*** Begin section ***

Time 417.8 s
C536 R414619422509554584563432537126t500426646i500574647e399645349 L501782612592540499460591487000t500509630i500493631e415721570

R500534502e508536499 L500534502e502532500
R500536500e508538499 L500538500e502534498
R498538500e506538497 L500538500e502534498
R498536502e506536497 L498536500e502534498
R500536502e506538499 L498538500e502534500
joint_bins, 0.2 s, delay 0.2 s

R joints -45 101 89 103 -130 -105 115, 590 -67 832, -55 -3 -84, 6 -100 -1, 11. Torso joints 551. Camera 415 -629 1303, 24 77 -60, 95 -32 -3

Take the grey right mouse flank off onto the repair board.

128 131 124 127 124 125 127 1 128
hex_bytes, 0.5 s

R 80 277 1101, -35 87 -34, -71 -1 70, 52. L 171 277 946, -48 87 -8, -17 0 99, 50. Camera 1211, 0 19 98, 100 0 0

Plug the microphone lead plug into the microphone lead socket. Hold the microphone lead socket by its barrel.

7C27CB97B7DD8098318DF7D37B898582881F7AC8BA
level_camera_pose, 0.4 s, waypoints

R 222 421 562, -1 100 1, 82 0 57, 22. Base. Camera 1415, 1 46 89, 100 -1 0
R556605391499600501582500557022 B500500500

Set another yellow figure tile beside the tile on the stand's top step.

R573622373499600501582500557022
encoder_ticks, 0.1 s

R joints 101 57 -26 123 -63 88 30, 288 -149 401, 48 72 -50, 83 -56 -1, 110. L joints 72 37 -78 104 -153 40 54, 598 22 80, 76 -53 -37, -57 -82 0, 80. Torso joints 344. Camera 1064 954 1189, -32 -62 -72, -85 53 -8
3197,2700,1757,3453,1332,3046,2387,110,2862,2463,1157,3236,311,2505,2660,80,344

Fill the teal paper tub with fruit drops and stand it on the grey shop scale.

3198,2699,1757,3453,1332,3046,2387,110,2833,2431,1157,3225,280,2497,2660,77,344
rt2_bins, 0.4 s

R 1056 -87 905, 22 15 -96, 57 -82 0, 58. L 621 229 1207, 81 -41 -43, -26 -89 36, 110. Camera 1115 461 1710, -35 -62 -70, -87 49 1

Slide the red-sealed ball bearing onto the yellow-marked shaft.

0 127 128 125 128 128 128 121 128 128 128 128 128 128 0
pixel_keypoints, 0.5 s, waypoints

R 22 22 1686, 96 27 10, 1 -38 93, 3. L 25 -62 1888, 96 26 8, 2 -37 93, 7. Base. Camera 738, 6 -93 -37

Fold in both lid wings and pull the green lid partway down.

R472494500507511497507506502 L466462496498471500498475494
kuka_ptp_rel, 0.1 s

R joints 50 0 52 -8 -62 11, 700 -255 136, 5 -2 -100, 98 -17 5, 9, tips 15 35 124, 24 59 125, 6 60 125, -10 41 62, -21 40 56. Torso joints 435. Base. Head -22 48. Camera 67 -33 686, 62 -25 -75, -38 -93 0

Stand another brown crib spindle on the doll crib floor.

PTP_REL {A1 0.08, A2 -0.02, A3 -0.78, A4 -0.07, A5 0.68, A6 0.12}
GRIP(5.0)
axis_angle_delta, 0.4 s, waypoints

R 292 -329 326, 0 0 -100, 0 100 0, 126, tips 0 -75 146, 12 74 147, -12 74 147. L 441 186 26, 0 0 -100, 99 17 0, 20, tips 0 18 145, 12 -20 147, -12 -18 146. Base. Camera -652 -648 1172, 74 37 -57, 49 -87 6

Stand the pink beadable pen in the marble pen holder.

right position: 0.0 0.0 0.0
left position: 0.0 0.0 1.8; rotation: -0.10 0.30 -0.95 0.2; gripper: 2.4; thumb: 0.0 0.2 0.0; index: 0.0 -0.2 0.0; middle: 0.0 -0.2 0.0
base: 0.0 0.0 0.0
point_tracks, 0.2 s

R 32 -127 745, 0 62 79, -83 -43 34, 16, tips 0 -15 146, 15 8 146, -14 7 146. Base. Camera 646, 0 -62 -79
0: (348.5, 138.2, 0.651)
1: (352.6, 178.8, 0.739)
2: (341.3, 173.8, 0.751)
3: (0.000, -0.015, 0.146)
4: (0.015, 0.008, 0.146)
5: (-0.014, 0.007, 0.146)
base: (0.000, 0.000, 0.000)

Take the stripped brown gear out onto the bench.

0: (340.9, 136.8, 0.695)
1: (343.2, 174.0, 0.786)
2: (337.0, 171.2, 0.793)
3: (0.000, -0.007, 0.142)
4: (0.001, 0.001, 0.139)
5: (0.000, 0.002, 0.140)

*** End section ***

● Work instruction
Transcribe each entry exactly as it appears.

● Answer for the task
Time 417.8 s
C536 R414619422509554584563432537126t500426646i500574647e399645349 L501782612592540499460591487000t500509630i500493631e415721570

R500534502e508536499 L500534502e502532500
R500536500e508538499 L500538500e502534498
R498538500e506538497 L500538500e502534498
R498536502e506536497 L498536500e502534498
R500536502e506538499 L498538500e502534500
joint_bins, 0.2 s, delay 0.2 s

R joints -45 101 89 103 -130 -105 115, 590 -67 832, -55 -3 -84, 6 -100 -1, 11. Torso joints 551. Camera 415 -629 1303, 24 77 -60, 95 -32 -3

Take the grey right mouse flank off onto the repair board.

128 131 124 127 124 125 127 1 128
hex_bytes, 0.5 s

R 80 277 1101, -35 87 -34, -71 -1 70, 52. L 171 277 946, -48 87 -8, -17 0 99, 50. Camera 1211, 0 19 98, 100 0 0

Plug the microphone lead plug into the microphone lead socket. Hold the microphone lead socket by its barrel.

7C27CB97B7DD8098318DF7D37B898582881F7AC8BA
level_camera_pose, 0.4 s, waypoints

R 222 421 562, -1 100 1, 82 0 57, 22. Base. Camera 1415, 1 46 89, 100 -1 0
R556605391499600501582500557022 B500500500

Set another yellow figure tile beside the tile on the stand's top step.

R573622373499600501582500557022
encoder_ticks, 0.1 s

R joints 101 57 -26 123 -63 88 30, 288 -149 401, 48 72 -50, 83 -56 -1, 110. L joints 72 37 -78 104 -153 40 54, 598 22 80, 76 -53 -37, -57 -82 0, 80. Torso joints 344. Camera 1064 954 1189, -32 -62 -72, -85 53 -8
3197,2700,1757,3453,1332,3046,2387,110,2862,2463,1157,3236,311,2505,2660,80,344

Fill the teal paper tub with fruit drops and stand it on the grey shop scale.

3198,2699,1757,3453,1332,3046,2387,110,2833,2431,1157,3225,280,2497,2660,77,344
rt2_bins, 0.4 s

R 1056 -87 905, 22 15 -96, 57 -82 0, 58. L 621 229 1207, 81 -41 -43, -26 -89 36, 110. Camera 1115 461 1710, -35 -62 -70, -87 49 1

Slide the red-sealed ball bearing onto the yellow-marked shaft.

0 127 128 125 128 128 128 121 128 128 128 128 128 128 0
pixel_keypoints, 0.5 s, waypoints

R 22 22 1686, 96 27 10, 1 -38 93, 3. L 25 -62 1888, 96 26 8, 2 -37 93, 7. Base. Camera 738, 6 -93 -37

Fold in both lid wings and pull the green lid partway down.

R472494500507511497507506502 L466462496498471500498475494
kuka_ptp_rel, 0.1 s

R joints 50 0 52 -8 -62 11, 700 -255 136, 5 -2 -100, 98 -17 5, 9, tips 15 35 124, 24 59 125, 6 60 125, -10 41 62, -21 40 56. Torso joints 435. Base. Head -22 48. Camera 67 -33 686, 62 -25 -75, -38 -93 0

Stand another brown crib spindle on the doll crib floor.

PTP_REL {A1 0.08, A2 -0.02, A3 -0.78, A4 -0.07, A5 0.68, A6 0.12}
GRIP(5.0)
axis_angle_delta, 0.4 s, waypoints

R 292 -329 326, 0 0 -100, 0 100 0, 126, tips 0 -75 146, 12 74 147, -12 74 147. L 441 186 26, 0 0 -100, 99 17 0, 20, tips 0 18 145, 12 -20 147, -12 -18 146. Base. Camera -652 -648 1172, 74 37 -57, 49 -87 6

Stand the pink beadable pen in the marble pen holder.

right position: 0.0 0.0 0.0
left position: 0.0 0.0 1.8; rotation: -0.10 0.30 -0.95 0.2; gripper: 2.4; thumb: 0.0 0.2 0.0; index: 0.0 -0.2 0.0; middle: 0.0 -0.2 0.0
base: 0.0 0.0 0.0
point_tracks, 0.2 s

R 32 -127 745, 0 62 79, -83 -43 34, 16, tips 0 -15 146, 15 8 146, -14 7 146. Base. Camera 646, 0 -62 -79
0: (348.5, 138.2, 0.651)
1: (352.6, 178.8, 0.739)
2: (341.3, 173.8, 0.751)
3: (0.000, -0.015, 0.146)
4: (0.015, 0.008, 0.146)
5: (-0.014, 0.007, 0.146)
base: (0.000, 0.000, 0.000)

Take the stripped brown gear out onto the bench.

0: (340.9, 136.8, 0.695)
1: (343.2, 174.0, 0.786)
2: (337.0, 171.2, 0.793)
3: (0.000, -0.007, 0.142)
4: (0.001, 0.001, 0.139)
5: (0.000, 0.002, 0.140)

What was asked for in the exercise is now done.